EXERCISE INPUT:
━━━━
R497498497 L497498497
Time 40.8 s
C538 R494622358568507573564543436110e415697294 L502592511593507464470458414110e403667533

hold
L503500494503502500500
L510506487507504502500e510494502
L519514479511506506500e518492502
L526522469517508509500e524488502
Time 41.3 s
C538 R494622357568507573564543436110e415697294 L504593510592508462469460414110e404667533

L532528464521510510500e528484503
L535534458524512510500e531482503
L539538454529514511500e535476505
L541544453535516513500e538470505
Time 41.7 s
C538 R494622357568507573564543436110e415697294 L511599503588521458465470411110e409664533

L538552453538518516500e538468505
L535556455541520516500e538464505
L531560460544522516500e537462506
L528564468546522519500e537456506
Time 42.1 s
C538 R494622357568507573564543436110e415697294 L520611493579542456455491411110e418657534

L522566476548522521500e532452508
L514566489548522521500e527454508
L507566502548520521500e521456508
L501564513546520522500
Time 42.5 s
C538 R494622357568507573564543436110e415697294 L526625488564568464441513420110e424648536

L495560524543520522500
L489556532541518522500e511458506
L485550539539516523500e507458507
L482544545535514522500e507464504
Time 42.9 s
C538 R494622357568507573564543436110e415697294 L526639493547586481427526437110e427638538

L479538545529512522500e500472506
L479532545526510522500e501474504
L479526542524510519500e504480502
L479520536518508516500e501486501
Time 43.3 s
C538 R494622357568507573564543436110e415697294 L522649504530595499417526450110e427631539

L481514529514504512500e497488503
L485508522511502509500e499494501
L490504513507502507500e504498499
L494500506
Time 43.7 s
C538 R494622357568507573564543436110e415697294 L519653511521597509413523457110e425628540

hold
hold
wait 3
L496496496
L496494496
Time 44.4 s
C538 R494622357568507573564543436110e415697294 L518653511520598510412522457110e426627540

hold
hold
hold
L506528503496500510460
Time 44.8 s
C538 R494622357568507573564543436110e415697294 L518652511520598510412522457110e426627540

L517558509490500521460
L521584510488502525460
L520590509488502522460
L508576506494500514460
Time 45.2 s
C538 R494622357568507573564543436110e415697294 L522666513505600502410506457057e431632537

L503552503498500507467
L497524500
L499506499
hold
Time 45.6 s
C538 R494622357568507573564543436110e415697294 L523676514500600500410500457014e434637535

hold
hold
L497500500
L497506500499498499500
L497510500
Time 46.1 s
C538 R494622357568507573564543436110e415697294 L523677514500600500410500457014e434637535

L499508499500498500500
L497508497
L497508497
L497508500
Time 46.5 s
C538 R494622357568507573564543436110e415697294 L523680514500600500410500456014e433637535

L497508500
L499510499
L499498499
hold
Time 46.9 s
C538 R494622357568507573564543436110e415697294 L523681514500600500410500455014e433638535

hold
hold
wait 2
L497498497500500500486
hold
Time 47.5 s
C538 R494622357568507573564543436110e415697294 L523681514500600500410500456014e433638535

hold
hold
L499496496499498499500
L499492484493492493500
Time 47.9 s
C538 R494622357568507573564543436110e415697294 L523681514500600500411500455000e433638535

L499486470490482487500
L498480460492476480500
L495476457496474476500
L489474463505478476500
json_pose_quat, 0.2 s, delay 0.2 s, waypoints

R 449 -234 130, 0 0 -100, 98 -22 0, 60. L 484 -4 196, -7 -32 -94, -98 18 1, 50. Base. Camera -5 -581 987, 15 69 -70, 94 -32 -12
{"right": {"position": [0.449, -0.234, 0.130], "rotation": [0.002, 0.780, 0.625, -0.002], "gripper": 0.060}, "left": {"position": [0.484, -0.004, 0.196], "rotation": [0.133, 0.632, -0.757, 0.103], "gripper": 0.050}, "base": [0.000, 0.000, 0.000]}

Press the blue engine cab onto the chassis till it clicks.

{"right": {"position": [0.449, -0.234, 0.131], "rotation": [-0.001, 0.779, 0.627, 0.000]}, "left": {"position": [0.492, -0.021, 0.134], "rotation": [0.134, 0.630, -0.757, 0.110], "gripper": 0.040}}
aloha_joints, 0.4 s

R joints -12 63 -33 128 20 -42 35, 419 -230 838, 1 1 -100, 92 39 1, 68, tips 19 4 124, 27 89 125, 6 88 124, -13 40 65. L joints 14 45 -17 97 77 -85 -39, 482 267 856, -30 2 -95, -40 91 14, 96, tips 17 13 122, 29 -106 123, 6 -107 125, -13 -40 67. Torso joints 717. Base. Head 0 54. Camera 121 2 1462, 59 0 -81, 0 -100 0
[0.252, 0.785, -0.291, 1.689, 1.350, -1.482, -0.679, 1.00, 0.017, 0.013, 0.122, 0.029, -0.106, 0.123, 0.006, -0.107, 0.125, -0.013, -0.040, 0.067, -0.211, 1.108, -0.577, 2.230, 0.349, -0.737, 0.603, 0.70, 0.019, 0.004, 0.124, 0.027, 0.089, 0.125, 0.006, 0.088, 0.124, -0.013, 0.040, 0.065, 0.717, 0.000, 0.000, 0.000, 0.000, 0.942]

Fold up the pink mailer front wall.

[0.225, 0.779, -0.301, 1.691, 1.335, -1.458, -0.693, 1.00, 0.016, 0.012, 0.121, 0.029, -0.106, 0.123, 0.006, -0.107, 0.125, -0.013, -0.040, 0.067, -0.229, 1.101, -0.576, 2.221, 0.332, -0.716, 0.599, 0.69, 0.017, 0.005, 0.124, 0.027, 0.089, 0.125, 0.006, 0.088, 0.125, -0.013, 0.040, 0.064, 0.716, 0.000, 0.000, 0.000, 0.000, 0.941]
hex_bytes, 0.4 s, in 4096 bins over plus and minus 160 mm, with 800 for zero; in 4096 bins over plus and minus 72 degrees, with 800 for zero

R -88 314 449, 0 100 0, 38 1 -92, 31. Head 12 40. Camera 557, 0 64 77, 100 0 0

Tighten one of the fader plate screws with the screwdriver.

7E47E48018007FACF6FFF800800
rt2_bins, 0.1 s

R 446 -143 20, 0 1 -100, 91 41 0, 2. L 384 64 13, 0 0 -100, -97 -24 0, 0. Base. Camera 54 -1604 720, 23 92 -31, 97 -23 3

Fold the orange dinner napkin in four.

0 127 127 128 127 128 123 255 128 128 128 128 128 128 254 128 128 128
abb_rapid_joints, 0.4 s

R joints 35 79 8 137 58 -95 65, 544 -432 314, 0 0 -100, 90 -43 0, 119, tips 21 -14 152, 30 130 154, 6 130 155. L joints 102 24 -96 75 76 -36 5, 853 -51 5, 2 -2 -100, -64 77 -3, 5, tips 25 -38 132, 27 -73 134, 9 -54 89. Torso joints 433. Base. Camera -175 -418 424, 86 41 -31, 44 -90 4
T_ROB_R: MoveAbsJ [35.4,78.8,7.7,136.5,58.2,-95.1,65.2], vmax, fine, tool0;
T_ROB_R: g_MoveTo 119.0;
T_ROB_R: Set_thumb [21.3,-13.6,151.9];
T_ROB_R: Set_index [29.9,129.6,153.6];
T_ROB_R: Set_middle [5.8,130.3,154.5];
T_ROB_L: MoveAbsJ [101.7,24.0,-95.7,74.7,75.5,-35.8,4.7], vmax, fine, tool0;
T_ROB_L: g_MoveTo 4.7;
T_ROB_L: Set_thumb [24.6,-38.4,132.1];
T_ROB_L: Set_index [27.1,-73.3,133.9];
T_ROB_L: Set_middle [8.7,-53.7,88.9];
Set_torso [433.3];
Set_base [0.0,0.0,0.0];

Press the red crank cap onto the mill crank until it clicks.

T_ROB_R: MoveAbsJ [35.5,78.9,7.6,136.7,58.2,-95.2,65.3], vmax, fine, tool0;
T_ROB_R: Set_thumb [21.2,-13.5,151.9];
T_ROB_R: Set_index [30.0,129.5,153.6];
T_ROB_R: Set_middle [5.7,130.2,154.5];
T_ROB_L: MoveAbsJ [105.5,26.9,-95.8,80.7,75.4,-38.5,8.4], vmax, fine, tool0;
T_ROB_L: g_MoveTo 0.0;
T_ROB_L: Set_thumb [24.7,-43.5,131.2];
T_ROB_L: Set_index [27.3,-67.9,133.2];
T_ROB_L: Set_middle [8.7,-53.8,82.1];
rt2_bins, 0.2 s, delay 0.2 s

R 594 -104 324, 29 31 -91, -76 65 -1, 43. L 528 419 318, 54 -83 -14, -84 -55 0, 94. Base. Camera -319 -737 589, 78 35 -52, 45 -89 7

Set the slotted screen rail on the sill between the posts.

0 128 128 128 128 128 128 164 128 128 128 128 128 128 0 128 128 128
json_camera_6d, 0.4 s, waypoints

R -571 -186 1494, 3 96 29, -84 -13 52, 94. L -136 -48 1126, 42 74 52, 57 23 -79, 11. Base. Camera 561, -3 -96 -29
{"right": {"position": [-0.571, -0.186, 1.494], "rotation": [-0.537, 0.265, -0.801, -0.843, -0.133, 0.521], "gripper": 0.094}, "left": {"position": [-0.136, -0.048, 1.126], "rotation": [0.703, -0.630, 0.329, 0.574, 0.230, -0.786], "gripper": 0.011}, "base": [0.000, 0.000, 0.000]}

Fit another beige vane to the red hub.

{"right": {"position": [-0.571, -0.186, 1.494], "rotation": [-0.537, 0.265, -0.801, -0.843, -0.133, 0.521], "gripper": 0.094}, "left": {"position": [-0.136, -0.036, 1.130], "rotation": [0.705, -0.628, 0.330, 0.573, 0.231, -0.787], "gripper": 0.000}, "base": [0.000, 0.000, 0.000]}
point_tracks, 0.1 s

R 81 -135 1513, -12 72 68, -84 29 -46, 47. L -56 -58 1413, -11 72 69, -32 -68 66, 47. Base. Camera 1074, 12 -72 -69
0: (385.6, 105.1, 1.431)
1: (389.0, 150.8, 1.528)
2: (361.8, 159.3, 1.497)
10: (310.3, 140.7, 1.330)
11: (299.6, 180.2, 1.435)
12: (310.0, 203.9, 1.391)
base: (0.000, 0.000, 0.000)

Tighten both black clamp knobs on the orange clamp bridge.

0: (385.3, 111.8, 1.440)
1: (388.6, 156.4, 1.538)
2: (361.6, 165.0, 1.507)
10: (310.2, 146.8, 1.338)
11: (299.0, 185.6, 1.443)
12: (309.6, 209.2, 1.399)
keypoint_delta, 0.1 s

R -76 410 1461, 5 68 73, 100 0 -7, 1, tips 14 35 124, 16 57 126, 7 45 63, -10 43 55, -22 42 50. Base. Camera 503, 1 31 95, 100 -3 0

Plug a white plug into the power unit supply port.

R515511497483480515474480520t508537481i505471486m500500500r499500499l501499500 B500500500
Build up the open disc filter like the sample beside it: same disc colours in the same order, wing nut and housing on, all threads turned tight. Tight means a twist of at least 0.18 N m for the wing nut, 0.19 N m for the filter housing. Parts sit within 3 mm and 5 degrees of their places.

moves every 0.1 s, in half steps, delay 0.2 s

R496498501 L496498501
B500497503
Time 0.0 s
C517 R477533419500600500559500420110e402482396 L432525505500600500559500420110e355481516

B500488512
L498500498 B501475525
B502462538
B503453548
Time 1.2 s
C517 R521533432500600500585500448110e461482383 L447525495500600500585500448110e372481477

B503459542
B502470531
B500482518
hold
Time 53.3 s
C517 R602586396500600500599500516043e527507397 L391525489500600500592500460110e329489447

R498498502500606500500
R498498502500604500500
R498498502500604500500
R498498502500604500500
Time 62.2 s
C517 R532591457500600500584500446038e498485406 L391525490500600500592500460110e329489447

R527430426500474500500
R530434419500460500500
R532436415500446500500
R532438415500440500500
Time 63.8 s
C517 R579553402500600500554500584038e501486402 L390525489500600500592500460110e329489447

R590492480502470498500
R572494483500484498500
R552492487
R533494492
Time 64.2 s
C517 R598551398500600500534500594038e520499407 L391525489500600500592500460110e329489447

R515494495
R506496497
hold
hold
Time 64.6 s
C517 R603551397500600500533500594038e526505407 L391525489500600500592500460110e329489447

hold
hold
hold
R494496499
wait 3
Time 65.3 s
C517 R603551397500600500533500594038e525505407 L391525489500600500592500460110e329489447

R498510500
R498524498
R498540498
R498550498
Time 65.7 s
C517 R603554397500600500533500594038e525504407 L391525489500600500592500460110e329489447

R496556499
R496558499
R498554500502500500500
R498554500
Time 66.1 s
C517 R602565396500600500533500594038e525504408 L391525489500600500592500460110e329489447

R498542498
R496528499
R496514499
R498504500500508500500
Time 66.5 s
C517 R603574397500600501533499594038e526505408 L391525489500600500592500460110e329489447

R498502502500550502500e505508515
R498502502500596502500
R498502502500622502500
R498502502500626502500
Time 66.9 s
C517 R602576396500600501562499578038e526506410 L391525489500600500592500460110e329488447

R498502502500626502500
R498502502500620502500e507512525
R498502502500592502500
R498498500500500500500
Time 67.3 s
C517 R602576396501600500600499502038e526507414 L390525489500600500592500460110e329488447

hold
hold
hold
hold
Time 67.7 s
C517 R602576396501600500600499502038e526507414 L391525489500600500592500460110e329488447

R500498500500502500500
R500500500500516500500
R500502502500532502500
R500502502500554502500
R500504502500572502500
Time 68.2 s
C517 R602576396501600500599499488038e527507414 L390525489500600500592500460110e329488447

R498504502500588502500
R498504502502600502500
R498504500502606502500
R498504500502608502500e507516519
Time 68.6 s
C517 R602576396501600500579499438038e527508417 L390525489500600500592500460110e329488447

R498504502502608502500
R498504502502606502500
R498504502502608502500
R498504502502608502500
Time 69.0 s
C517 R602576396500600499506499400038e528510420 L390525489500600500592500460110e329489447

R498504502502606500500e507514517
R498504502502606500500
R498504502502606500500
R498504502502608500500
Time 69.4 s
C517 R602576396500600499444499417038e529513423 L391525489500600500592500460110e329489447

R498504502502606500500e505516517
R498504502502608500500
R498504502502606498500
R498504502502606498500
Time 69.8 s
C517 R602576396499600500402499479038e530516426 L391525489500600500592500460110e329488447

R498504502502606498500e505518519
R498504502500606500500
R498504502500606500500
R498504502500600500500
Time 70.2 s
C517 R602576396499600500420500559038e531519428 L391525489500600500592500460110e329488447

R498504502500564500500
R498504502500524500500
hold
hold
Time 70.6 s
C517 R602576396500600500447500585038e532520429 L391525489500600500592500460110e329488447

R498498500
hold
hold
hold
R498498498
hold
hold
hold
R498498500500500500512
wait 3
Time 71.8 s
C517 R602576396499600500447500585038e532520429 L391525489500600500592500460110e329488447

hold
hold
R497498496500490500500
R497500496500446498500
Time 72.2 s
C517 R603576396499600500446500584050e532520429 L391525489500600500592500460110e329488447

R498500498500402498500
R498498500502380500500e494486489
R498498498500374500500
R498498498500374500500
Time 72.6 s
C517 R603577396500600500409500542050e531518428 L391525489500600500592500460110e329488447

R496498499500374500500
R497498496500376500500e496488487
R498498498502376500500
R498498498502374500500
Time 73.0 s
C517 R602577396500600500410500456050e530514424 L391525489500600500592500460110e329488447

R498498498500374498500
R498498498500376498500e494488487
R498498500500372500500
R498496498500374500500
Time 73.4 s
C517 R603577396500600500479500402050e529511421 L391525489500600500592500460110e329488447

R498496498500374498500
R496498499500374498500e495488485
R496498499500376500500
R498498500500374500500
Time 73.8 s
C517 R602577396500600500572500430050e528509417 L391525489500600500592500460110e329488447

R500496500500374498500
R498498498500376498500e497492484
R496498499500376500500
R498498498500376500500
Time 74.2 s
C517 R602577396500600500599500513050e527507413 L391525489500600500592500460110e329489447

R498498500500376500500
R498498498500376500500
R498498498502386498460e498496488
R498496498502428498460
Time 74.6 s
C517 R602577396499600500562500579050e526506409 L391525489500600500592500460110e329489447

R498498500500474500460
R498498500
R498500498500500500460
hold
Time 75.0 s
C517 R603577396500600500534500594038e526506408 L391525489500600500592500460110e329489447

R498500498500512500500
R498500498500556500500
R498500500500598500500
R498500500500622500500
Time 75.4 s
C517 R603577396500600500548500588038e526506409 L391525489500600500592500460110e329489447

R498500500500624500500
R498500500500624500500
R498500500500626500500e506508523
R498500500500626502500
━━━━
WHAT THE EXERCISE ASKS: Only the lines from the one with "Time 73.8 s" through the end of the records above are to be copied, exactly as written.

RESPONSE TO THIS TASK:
Time 73.8 s
C517 R602577396500600500572500430050e528509417 L391525489500600500592500460110e329488447

R500496500500374498500
R498498498500376498500e497492484
R496498499500376500500
R498498498500376500500
Time 74.2 s
C517 R602577396500600500599500513050e527507413 L391525489500600500592500460110e329489447

R498498500500376500500
R498498498500376500500
R498498498502386498460e498496488
R498496498502428498460
Time 74.6 s
C517 R602577396499600500562500579050e526506409 L391525489500600500592500460110e329489447

R498498500500474500460
R498498500
R498500498500500500460
hold
Time 75.0 s
C517 R603577396500600500534500594038e526506408 L391525489500600500592500460110e329489447

R498500498500512500500
R498500498500556500500
R498500500500598500500
R498500500500622500500
Time 75.4 s
C517 R603577396500600500548500588038e526506409 L391525489500600500592500460110e329489447

R498500500500624500500
R498500500500624500500
R498500500500626500500e506508523
R498500500500626502500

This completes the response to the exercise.